His English was impeccable. For several months he and I taught English as a second language at the Andover Korean Church. He was more than my equal.
And though he was married to a Korean woman by the time we met him and he was thoroughly at home with the Korean culture, he was even more at home with the American culture. To me he seemed like any other American friend albeit one who was just as comfortable in an Asian, not just Korean, setting.
How had he become so Americanized?
He talked often about his parents even though he had only been with them for the first five years or so of his life. His overriding desire in life was to be reunited with them; a seemingly impossible dream.
Apparently he was born into a well-to-do family and was an only child at the time of the separation. He described his home in Seoul. As I remember, both of his parents worked and he was taken care of by a nanny. He would go out to the markets with the nanny when she went food shopping for the family.
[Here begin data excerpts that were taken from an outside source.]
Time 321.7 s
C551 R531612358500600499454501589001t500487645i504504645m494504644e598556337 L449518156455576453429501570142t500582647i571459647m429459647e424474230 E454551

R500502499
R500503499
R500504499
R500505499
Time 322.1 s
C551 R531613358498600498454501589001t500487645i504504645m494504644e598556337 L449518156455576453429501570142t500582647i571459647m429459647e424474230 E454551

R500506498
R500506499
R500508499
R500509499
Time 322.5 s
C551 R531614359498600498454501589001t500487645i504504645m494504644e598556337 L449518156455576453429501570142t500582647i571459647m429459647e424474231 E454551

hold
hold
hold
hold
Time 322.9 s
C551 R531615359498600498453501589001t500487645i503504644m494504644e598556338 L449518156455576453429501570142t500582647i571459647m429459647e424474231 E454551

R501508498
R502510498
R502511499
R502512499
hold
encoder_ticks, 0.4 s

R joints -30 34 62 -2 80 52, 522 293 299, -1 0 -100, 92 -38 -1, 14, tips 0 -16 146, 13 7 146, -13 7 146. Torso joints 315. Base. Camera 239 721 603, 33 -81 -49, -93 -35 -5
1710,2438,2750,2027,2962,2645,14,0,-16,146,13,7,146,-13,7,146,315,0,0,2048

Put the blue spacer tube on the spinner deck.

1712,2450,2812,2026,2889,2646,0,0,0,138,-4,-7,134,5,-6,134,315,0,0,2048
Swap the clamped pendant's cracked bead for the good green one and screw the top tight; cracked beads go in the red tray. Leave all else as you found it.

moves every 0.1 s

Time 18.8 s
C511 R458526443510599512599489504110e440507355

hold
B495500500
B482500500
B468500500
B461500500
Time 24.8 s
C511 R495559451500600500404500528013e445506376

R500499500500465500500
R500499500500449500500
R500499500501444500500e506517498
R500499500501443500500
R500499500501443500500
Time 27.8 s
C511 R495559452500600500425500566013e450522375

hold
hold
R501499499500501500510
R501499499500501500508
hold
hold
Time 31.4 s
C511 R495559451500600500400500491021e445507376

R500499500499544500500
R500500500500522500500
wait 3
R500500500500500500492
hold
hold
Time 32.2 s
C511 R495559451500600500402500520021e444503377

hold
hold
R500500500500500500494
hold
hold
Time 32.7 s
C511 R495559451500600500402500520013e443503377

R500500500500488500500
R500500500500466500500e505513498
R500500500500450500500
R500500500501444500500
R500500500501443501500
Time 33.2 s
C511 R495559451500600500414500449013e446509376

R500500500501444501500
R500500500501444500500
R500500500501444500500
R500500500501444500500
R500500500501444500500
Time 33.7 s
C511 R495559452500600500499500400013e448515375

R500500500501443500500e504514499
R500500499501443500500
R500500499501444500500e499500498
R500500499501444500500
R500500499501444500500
I estimate that Chang was in his early 30s when I met him in 1986. After graduating from a college in the southern U.S., he came to Massachusetts and married an American woman. They had a son who was around 10 or 11 when I met Chang. I believe that he was born a few years after the Korean War ended on July 27th, 1953.
I'm told that Seoul in 1953 is nothing like Seoul today. It was still suffering from the ravages of the war. But, no doubt, the markets were crowded with always rushing Korean people. My observation is that Koreans know only one speed: fast.
At some point in the shopping trip with his nanny, the two of them became separated. Chang frantically searched for her but never saw her again. He was unable to tell the authorities his address and he was placed somewhere; maybe in an orphanage. He was very unhappy there and before long he ran away. He was now on his own. He wandered onto a military base and was essentially adopted by American soldiers who saw to it that he had food and clothes. And it was there that he began to learn English.
He told me about one period in which he lived in a chicken coop.
He had not yet started to school when he was separated from his parents and, though he could understand and speak Korean, he never learned to read or write Korean. When he met with Soon E in Seoul in 1990, she wrote a letter to me in Korean. When Chang returned I sat with him and Myong in their kitchen. Myong would read a sentence from the letter in Korean. Chang would translate the sentence to me in English. I have often wondered why he never learned to read and write in Korean. He was brilliant and could have certainly done so.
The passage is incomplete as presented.